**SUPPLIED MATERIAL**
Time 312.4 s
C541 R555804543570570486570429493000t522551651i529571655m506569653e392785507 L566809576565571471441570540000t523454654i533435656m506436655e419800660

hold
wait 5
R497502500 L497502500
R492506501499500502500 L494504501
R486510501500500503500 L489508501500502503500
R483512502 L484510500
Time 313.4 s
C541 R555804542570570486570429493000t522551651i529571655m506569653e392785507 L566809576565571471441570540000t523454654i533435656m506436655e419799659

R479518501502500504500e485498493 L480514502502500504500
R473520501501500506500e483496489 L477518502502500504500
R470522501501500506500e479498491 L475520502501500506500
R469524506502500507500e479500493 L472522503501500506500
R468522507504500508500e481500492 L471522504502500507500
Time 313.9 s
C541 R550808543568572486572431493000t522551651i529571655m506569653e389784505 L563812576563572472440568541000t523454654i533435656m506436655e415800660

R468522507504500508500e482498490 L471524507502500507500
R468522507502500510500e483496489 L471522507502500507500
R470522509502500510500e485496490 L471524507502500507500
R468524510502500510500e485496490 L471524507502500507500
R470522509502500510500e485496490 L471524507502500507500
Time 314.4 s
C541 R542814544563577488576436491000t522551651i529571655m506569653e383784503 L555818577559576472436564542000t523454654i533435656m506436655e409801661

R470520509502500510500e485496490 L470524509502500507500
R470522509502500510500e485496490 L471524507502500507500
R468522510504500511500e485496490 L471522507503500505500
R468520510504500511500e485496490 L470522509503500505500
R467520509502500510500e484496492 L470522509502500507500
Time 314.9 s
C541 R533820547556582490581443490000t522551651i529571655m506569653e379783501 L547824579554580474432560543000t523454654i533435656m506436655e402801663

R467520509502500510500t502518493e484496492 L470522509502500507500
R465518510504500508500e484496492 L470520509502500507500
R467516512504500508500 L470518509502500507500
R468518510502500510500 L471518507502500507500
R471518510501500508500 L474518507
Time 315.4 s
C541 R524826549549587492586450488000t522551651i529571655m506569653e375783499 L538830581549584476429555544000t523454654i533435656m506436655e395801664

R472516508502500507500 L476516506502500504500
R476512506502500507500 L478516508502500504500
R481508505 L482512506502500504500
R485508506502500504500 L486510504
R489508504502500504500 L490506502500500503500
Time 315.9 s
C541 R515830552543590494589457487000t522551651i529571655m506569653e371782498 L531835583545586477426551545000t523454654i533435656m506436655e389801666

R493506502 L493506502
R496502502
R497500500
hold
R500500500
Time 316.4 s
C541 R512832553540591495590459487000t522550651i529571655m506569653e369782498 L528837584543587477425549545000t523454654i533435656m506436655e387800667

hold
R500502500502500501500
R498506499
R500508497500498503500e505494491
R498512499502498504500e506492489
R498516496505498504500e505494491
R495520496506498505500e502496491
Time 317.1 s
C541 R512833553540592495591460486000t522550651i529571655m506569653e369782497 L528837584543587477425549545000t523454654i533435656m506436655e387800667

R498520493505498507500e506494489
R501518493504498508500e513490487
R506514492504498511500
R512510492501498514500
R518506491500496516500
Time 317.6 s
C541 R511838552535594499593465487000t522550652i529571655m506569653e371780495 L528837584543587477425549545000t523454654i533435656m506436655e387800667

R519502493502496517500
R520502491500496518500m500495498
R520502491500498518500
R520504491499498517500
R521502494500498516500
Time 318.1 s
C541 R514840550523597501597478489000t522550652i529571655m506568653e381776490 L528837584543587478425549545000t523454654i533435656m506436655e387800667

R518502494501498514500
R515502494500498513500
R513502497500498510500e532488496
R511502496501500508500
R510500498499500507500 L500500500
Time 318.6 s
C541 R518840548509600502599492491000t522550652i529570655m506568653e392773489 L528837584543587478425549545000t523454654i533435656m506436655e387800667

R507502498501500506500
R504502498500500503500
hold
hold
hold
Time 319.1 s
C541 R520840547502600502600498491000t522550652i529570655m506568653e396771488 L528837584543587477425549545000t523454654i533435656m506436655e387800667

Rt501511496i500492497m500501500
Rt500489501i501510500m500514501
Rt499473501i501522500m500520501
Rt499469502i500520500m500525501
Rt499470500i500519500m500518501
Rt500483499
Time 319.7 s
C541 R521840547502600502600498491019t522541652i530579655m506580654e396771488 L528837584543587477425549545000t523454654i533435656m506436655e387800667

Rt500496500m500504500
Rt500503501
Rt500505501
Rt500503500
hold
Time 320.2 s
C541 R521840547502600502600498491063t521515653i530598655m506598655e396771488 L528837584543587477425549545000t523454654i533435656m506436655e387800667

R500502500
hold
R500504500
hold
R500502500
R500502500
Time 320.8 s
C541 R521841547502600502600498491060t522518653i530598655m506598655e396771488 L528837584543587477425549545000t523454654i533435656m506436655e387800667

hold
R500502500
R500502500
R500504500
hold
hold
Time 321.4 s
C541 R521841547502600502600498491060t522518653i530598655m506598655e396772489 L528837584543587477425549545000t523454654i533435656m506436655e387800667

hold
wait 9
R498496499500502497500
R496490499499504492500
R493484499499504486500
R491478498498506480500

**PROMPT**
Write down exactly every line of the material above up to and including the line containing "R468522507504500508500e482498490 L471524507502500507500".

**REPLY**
Time 312.4 s
C541 R555804543570570486570429493000t522551651i529571655m506569653e392785507 L566809576565571471441570540000t523454654i533435656m506436655e419800660

hold
wait 5
R497502500 L497502500
R492506501499500502500 L494504501
R486510501500500503500 L489508501500502503500
R483512502 L484510500
Time 313.4 s
C541 R555804542570570486570429493000t522551651i529571655m506569653e392785507 L566809576565571471441570540000t523454654i533435656m506436655e419799659

R479518501502500504500e485498493 L480514502502500504500
R473520501501500506500e483496489 L477518502502500504500
R470522501501500506500e479498491 L475520502501500506500
R469524506502500507500e479500493 L472522503501500506500
R468522507504500508500e481500492 L471522504502500507500
Time 313.9 s
C541 R550808543568572486572431493000t522551651i529571655m506569653e389784505 L563812576563572472440568541000t523454654i533435656m506436655e415800660

R468522507504500508500e482498490 L471524507502500507500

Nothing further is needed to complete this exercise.